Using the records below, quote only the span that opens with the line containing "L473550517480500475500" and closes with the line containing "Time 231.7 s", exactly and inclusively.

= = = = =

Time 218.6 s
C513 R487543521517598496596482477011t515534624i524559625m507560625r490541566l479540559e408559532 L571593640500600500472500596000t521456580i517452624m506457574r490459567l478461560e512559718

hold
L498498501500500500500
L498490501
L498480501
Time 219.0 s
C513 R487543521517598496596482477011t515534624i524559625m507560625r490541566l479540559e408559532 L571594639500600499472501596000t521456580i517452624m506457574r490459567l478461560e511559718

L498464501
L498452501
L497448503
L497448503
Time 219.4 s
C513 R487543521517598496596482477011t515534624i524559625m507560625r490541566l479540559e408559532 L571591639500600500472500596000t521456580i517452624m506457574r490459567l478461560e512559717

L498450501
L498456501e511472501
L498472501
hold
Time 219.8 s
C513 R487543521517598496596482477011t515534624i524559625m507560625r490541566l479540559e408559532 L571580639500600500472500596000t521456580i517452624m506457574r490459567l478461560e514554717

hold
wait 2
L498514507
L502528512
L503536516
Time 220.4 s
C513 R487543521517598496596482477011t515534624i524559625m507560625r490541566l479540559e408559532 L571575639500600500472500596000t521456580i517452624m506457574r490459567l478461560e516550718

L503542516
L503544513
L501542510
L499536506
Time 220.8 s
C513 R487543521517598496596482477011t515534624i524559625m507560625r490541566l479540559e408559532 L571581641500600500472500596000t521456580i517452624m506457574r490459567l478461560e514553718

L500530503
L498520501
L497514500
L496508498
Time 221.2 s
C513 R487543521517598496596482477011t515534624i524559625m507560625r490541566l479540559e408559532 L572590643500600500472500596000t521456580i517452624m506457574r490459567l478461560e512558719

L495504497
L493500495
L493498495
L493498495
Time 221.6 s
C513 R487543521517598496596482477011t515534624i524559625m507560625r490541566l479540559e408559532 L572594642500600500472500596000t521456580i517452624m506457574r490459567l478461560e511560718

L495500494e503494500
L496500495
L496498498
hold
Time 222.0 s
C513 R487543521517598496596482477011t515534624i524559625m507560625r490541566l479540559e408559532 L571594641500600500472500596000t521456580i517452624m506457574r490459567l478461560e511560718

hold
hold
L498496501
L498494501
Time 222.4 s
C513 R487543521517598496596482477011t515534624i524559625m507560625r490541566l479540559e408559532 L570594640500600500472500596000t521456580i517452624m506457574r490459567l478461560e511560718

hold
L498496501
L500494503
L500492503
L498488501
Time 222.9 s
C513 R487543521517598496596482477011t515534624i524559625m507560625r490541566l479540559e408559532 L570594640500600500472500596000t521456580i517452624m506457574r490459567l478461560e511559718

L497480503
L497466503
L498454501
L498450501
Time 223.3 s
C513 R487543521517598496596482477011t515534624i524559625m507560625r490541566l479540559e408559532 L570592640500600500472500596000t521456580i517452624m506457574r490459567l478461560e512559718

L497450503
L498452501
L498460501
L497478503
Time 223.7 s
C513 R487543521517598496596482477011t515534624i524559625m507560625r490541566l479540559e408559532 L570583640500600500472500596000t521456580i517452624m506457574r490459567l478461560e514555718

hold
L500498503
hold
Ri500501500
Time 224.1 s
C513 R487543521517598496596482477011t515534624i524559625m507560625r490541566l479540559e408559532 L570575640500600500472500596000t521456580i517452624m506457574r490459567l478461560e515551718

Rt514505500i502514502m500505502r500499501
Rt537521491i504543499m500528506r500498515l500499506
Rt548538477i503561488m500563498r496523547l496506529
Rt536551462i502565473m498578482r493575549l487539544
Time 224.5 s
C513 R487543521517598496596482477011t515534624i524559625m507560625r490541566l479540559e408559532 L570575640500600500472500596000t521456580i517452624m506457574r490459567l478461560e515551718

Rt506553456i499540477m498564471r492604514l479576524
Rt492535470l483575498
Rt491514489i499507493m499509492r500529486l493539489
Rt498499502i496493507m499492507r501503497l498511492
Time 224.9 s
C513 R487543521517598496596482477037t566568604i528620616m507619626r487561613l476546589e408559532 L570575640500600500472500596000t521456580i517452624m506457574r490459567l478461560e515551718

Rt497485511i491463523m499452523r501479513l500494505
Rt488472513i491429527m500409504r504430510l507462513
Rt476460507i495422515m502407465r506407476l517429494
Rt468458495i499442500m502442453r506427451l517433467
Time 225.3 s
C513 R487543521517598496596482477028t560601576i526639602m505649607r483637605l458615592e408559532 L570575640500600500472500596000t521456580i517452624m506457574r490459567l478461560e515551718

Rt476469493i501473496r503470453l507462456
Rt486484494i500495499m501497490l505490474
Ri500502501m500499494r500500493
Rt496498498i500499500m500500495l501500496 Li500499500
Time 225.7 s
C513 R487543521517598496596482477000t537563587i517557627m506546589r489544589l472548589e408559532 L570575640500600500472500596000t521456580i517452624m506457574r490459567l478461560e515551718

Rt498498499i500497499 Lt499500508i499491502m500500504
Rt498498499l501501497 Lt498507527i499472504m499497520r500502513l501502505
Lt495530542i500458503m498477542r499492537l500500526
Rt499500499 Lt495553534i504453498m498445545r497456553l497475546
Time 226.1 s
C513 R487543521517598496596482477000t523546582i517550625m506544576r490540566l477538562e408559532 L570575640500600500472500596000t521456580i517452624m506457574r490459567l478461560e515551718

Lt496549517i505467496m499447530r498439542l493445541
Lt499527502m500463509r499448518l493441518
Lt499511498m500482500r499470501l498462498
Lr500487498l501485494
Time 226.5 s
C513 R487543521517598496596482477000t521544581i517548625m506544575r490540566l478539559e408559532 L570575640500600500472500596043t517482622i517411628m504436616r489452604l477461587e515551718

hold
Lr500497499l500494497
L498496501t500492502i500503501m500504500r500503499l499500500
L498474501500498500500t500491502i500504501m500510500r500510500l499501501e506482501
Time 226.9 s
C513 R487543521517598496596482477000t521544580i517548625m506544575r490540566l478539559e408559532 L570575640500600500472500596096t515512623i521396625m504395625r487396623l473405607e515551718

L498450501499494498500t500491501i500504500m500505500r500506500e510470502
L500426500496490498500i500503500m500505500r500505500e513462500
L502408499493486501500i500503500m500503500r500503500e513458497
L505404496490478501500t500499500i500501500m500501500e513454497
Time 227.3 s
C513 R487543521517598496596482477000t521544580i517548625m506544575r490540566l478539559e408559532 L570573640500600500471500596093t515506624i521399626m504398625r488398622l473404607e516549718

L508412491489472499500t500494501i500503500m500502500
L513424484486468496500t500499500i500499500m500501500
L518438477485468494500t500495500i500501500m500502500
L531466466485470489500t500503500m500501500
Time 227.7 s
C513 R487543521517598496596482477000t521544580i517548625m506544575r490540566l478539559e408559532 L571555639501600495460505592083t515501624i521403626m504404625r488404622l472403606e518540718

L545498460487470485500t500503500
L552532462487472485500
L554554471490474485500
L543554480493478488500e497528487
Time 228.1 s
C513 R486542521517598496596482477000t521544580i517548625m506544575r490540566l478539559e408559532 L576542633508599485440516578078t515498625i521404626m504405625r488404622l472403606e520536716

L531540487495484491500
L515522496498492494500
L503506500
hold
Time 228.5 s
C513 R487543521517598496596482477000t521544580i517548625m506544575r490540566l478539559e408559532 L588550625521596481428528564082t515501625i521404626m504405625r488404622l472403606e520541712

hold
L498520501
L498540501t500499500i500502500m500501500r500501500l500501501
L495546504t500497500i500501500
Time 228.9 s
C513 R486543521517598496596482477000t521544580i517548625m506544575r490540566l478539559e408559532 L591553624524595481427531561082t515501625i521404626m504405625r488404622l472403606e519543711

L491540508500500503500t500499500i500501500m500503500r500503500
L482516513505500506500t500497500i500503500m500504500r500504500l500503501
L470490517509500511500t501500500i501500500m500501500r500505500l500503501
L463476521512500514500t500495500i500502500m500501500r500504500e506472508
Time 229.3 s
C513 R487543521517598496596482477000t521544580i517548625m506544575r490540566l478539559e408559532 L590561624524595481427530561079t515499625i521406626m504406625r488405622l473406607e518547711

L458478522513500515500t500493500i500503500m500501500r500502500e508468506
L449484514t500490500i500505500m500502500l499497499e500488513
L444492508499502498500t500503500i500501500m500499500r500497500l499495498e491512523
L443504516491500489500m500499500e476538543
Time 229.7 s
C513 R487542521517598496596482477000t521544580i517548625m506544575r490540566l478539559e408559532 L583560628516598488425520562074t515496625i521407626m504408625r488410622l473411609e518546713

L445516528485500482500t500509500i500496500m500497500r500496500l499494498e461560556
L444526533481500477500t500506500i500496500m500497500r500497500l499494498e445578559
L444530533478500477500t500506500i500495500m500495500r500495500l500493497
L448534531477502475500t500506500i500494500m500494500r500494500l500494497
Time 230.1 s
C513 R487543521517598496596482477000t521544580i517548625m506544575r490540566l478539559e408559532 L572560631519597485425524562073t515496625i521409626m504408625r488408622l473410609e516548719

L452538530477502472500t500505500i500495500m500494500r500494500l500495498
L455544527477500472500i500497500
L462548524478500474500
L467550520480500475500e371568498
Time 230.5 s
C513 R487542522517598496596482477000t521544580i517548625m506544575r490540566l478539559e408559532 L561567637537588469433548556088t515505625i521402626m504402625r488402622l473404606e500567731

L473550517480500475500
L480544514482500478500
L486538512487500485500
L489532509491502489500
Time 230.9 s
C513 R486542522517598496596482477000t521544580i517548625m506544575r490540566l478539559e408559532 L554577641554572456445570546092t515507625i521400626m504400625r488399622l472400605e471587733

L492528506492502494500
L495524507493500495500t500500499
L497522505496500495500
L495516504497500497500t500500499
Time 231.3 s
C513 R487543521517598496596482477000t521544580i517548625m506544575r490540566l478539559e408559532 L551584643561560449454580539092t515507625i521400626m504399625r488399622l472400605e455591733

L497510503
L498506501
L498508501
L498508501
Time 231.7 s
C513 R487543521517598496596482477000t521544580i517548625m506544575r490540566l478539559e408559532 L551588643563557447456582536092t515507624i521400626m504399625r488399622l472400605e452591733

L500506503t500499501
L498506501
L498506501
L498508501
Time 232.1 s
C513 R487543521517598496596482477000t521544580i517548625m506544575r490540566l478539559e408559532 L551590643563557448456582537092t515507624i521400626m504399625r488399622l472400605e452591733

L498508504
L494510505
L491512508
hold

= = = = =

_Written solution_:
L473550517480500475500
L480544514482500478500
L486538512487500485500
L489532509491502489500
Time 230.9 s
C513 R486542522517598496596482477000t521544580i517548625m506544575r490540566l478539559e408559532 L554577641554572456445570546092t515507625i521400626m504400625r488399622l472400605e471587733

L492528506492502494500
L495524507493500495500t500500499
L497522505496500495500
L495516504497500497500t500500499
Time 231.3 s
C513 R487543521517598496596482477000t521544580i517548625m506544575r490540566l478539559e408559532 L551584643561560449454580539092t515507625i521400626m504399625r488399622l472400605e455591733

L497510503
L498506501
L498508501
L498508501
Time 231.7 s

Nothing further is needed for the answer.